Hope you’re all staying safe and getting some rest before things pick back up in January. 🎊
Content schedule notes:
This Thursday, we will look at how innovation and COVID are altering restaurant retail and food commerce (deliveries, groceries, etc.). This will set us up nicely for next week.
Next Thursday, Urban Tech will focus on the wild world of ghost kitchens. I’m speaking with Russ Rosenband, principal of The Lot Next Door.
Russ is an advisor and investor helping growing venture-backed companies at the intersection of real estate, technology, and hospitality.
Here’s his background:
He works directly with founders to help raise capital and define real estate growth / go-to-market strategies. Russ' advisory portfolio consists of companies like Bbot (Restaurant Tech), Daily Goods (Grab-and-Go Retail), and Zuul Kitchens (Ghost Kitchen Operator).
He's also an early investor in City Dumpling, a virtual restaurant & marketplace that distributes the best dumplings in New York City to the masses. City Dumpling was born mid-pandemic out of a desire to help local restaurants, and has grown to 5 locations in Manhattan with plans to expand into Brooklyn & Queens by Q1 2021.
Subscribe to the Urban Tech Podcast to hear the full conversation. There will be an abridged version of the conversation in the newsletter next Thursday.
Places to listen:
Apple Podcasts | Spotify | Amazon Music | Select Podcast App
Last Monday’s most popular stories:
🥇 The Information: How Johnny Boufarhat Built the Fastest Software Startup ‘Unicorn’ in History
🥈Axios: Hard Truth: American Dream deferred
🥉 LA Times: This capitalist commune is trying to cure L.A.’s loneliness. Plus there’s free coffee
Essential City + Tech Stories: 12/28/20
🚗 Reuters: Apple targets car production by 2024 and eyes 'next level' battery technology
💸 Bloomberg: Opendoor’s Market Debut Caps Roller Coaster Year in Housing
📉 CNBC: Covid pandemic: Restaurant revenue has fallen, despite delivery boom
🤖 Axios: 2021 could be the year automation and AI truly accelerate the economy
🤑 The Real Deal: 10 biggest proptech funding rounds of 2020
Reuters: Apple targets car production by 2024 and eyes 'next level' battery technology
Last week, news of Apple targeting production on specific automotive technology products sent waves through the business world.
Apple Inc is moving forward with self-driving car technology and is targeting 2024 to produce a passenger vehicle that could include its own breakthrough battery technology…
…Apple has progressed enough that it now aims to build a vehicle for consumers, two people familiar with the effort said, asking not to be named because Apple’s plans are not public. Apple’s goal of building a personal vehicle for the mass market contrasts with rivals such as Alphabet Inc’s Waymo, which has built robo-taxis to carry passengers for a driverless ride-hailing service.
Central to Apple’s strategy is a new battery design that could “radically” reduce the cost of batteries and increase the vehicle’s range, according to a third person who has seen Apple’s battery design.
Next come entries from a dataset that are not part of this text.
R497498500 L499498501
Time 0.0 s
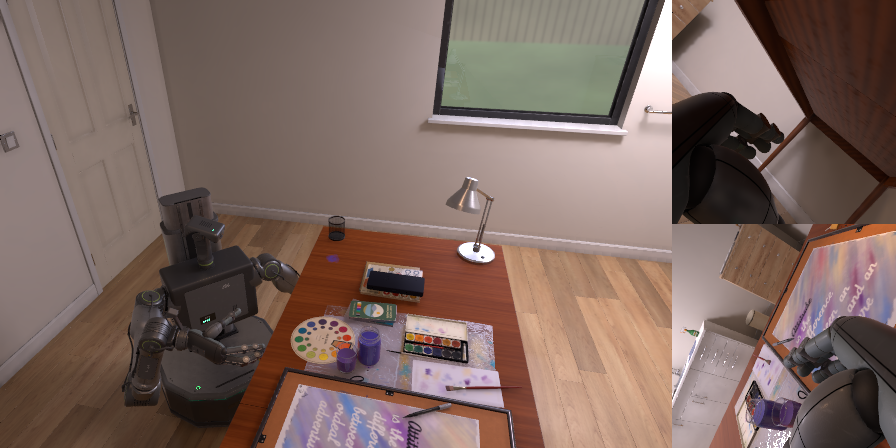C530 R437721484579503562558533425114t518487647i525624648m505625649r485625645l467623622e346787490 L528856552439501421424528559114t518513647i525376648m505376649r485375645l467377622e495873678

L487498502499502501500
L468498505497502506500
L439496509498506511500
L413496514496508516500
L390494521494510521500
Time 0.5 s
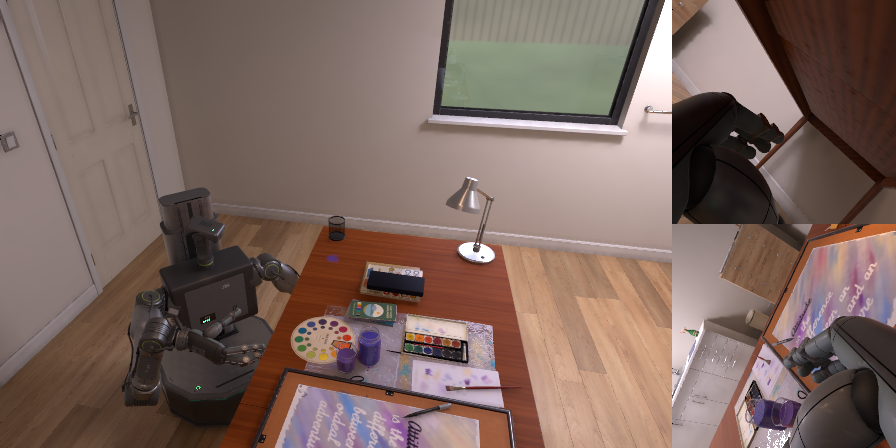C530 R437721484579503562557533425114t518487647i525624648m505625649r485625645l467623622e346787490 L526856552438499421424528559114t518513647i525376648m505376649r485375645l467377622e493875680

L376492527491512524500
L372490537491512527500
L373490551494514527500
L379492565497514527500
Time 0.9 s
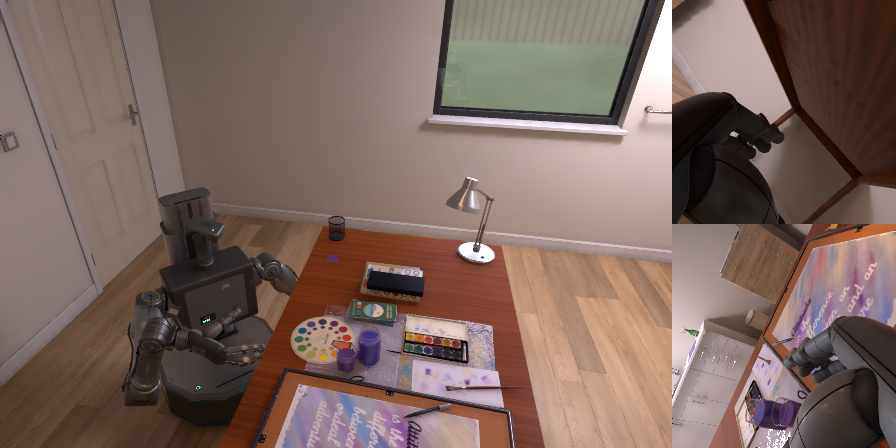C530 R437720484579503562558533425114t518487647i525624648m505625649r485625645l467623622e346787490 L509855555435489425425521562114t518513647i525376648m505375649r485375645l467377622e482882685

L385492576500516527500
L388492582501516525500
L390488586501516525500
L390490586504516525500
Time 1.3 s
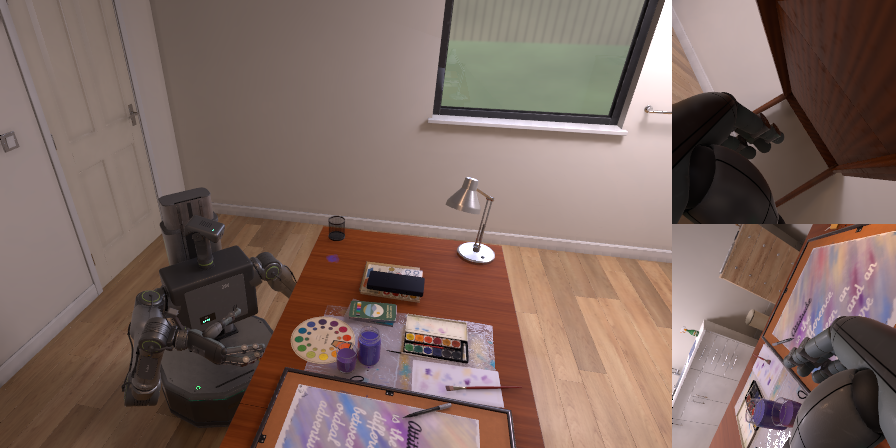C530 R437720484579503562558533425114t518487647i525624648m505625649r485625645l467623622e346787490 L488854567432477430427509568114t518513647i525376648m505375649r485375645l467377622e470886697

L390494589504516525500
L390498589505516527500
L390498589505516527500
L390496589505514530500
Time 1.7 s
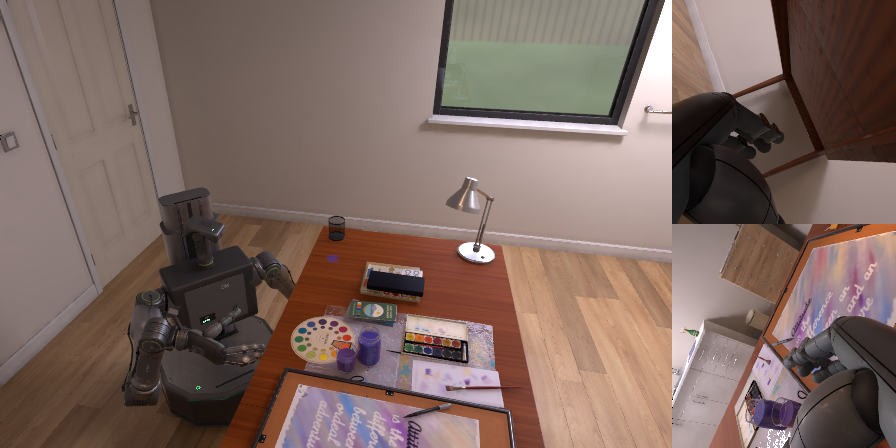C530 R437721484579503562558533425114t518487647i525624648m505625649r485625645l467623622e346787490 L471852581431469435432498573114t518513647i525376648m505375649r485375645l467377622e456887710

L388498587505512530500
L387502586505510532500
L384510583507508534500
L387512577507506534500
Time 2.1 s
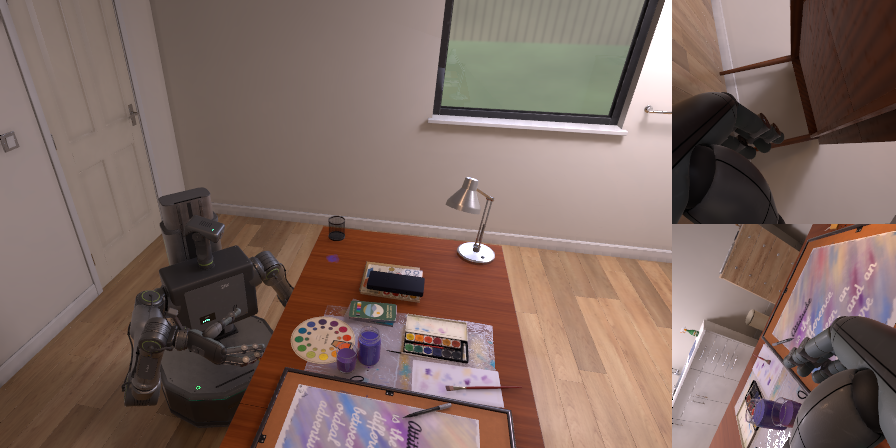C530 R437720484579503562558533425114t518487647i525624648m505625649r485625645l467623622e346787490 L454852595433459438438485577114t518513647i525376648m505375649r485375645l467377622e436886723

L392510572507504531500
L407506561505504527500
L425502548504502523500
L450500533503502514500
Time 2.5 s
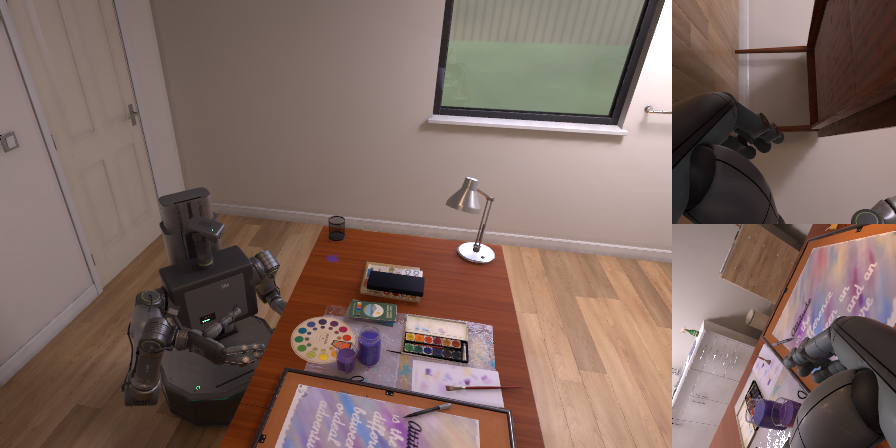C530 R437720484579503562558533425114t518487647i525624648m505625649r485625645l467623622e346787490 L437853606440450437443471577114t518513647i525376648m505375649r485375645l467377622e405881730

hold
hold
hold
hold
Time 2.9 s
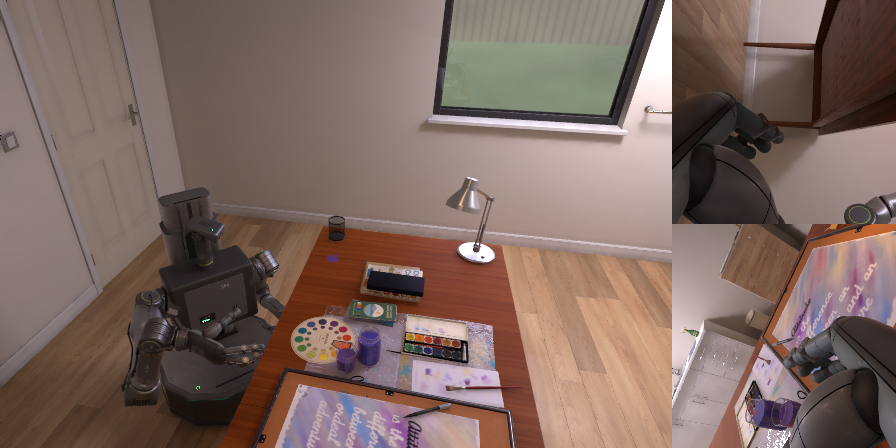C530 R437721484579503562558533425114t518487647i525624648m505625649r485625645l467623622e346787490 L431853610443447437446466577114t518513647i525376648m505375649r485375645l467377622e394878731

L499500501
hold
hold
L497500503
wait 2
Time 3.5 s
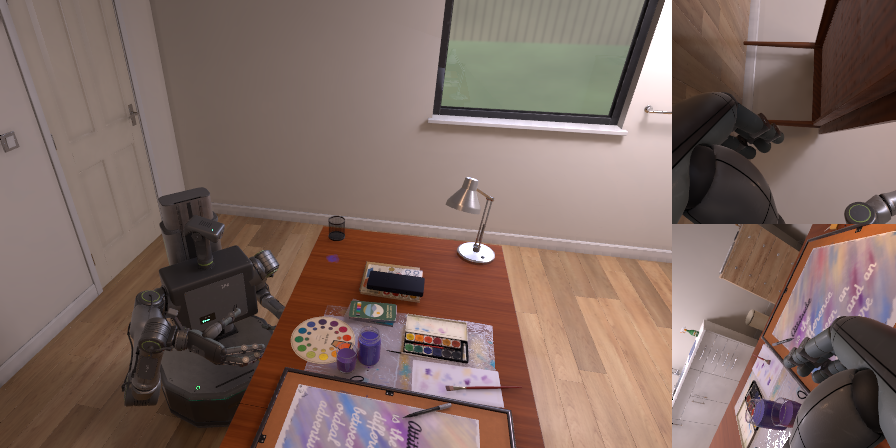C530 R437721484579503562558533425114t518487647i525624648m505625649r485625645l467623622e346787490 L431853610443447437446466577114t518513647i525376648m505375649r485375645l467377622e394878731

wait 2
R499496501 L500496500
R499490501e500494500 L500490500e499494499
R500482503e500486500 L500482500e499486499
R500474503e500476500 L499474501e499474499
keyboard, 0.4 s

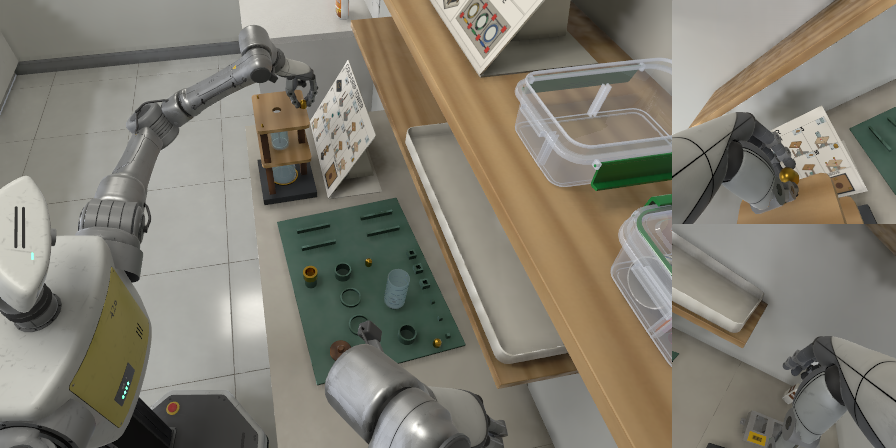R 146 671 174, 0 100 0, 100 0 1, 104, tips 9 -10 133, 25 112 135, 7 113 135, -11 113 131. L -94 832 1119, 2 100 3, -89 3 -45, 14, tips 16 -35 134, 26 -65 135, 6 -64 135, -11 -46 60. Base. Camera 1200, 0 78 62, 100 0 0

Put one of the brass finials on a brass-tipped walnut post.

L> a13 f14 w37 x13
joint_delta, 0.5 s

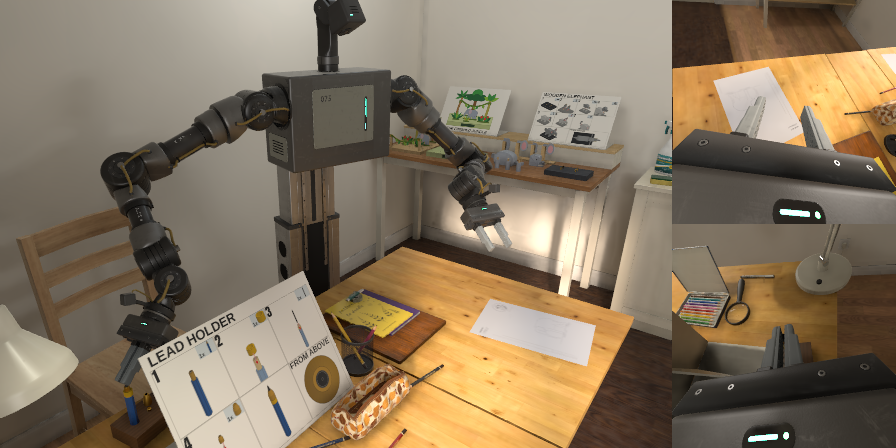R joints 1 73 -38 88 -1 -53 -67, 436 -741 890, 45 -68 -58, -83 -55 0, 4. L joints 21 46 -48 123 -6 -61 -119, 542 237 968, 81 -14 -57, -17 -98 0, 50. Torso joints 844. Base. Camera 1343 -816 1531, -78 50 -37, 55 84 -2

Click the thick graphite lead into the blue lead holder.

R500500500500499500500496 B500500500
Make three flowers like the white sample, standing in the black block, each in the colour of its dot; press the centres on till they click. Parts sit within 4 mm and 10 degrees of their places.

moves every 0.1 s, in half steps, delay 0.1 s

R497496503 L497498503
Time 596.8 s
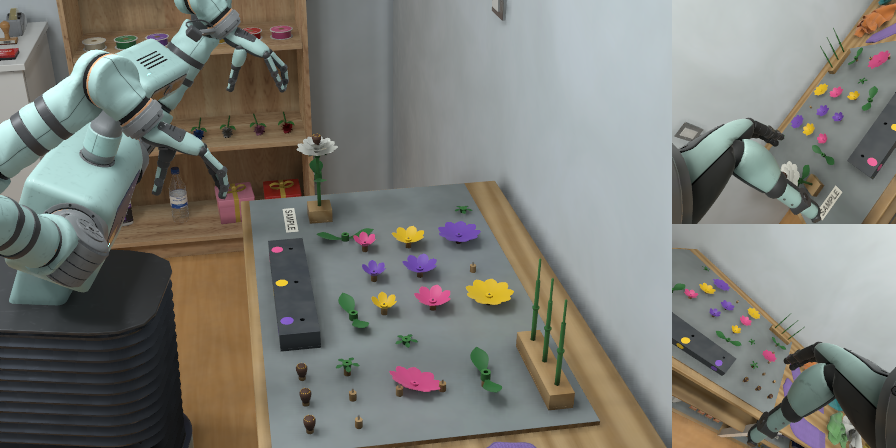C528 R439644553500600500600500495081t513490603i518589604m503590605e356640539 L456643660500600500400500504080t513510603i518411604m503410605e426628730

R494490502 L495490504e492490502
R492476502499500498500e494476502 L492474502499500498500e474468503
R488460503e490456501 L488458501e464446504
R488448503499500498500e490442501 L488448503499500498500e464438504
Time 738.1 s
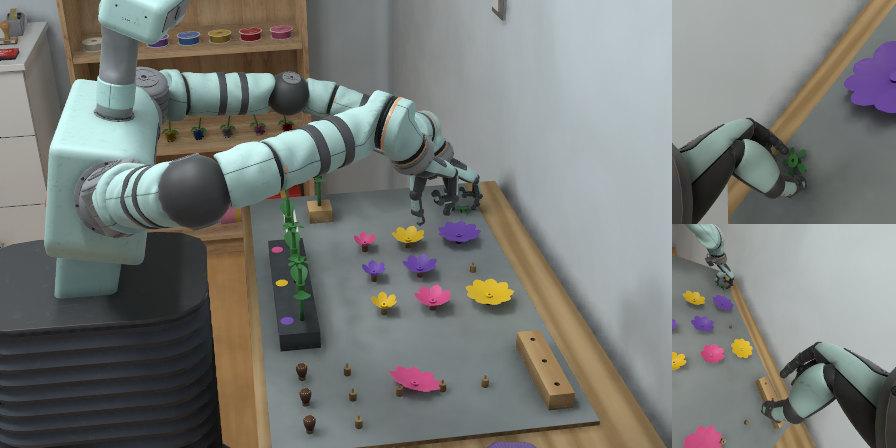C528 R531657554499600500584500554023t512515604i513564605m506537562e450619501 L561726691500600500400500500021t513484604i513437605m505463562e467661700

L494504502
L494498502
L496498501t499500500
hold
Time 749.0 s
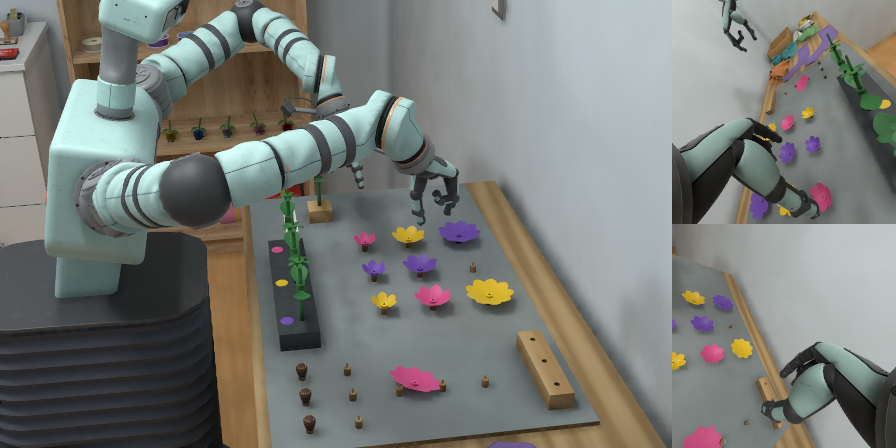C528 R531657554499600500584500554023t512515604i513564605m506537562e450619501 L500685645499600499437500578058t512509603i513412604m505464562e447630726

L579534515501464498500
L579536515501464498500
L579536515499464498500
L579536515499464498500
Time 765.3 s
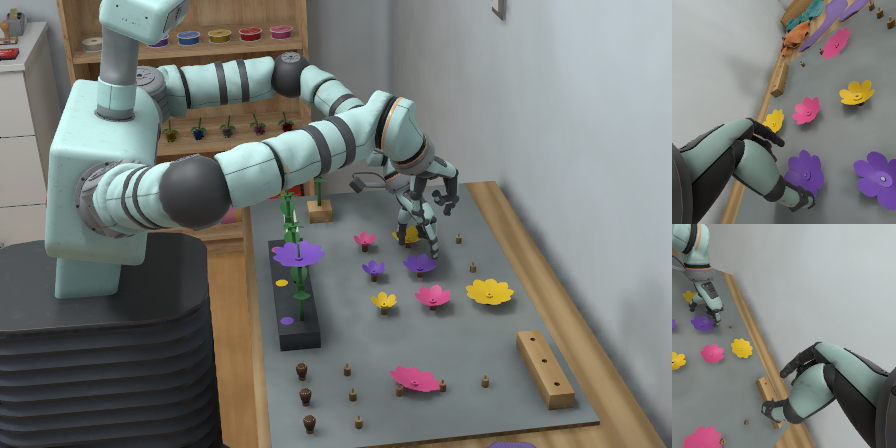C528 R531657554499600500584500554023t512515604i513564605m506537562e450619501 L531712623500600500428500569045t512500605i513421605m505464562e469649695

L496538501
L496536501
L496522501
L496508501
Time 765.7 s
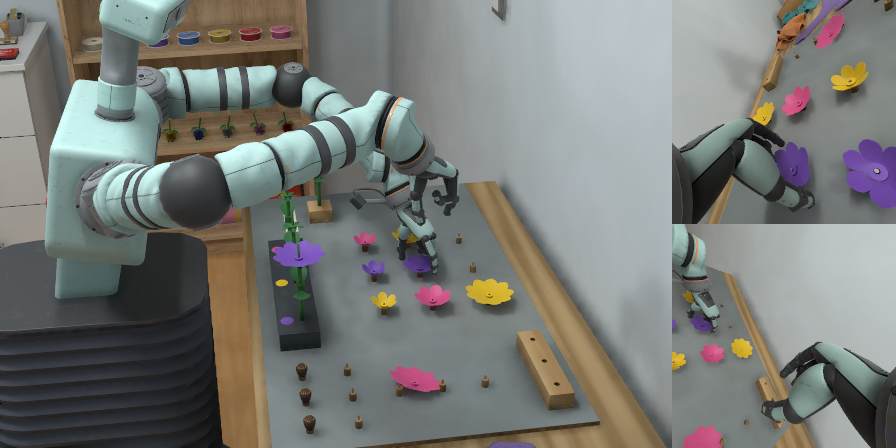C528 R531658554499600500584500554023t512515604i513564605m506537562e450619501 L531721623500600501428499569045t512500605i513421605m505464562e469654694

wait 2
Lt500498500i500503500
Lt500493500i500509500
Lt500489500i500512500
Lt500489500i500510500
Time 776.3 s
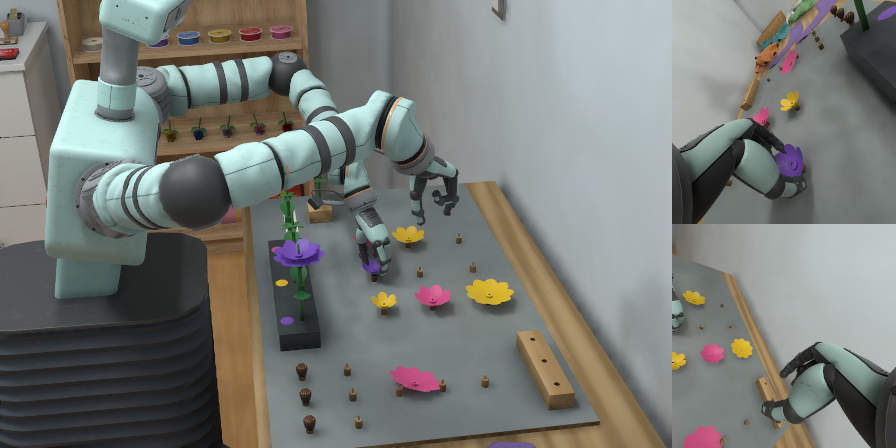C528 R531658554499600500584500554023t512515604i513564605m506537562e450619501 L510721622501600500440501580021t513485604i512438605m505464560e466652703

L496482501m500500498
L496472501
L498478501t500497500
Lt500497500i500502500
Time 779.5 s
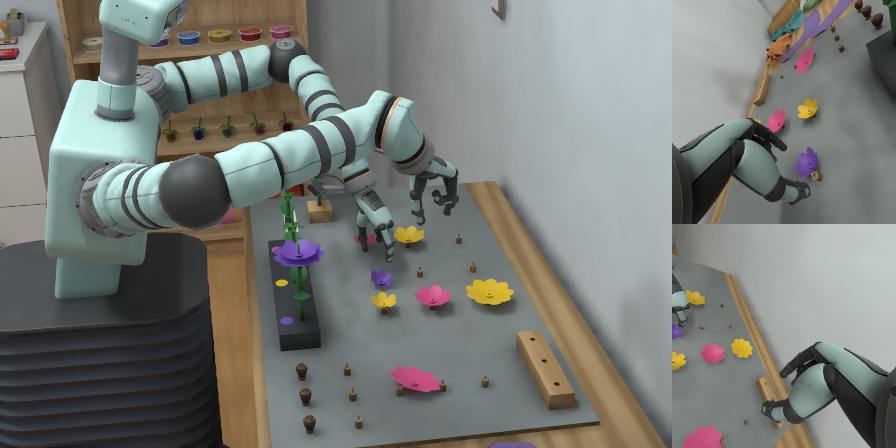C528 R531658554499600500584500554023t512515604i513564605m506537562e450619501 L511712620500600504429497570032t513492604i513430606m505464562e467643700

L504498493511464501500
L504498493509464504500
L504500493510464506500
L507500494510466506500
Bloomberg: Opendoor’s Market Debut Caps Roller Coaster Year in Housing
Opendoor, which had an early mission to allow users to “sell a home online in a few clicks,” officially went public last week. The company’s IPO is arguably one of the biggest stories in real estate tech this year:
Eric Wu made his first foray into real estate as a student at the University of Arizona, using scholarship money to make a down payment on a rental property. Now, he’s taken his company public through a merger with a special purpose acquisition company.
Opendoor Technologies Inc. began trading Monday following the completion of the merger. The shares bounced between gains and losses and eventually closed at $31.25 in New York, 5.9% higher than the price on Friday.
CNBC: Covid pandemic: Restaurant revenue has fallen, despite delivery boom
This piece from Amelia Lucas highlights some of the most interesting, and frustrating, themes of restaurant retail in 2020:
UBS Evidence Lab found that dine-in restaurant sales plunged 69% in the week ended Nov. 29. In that same week, takeout and delivery sales soared 59%. But total restaurant revenue remained well in the red.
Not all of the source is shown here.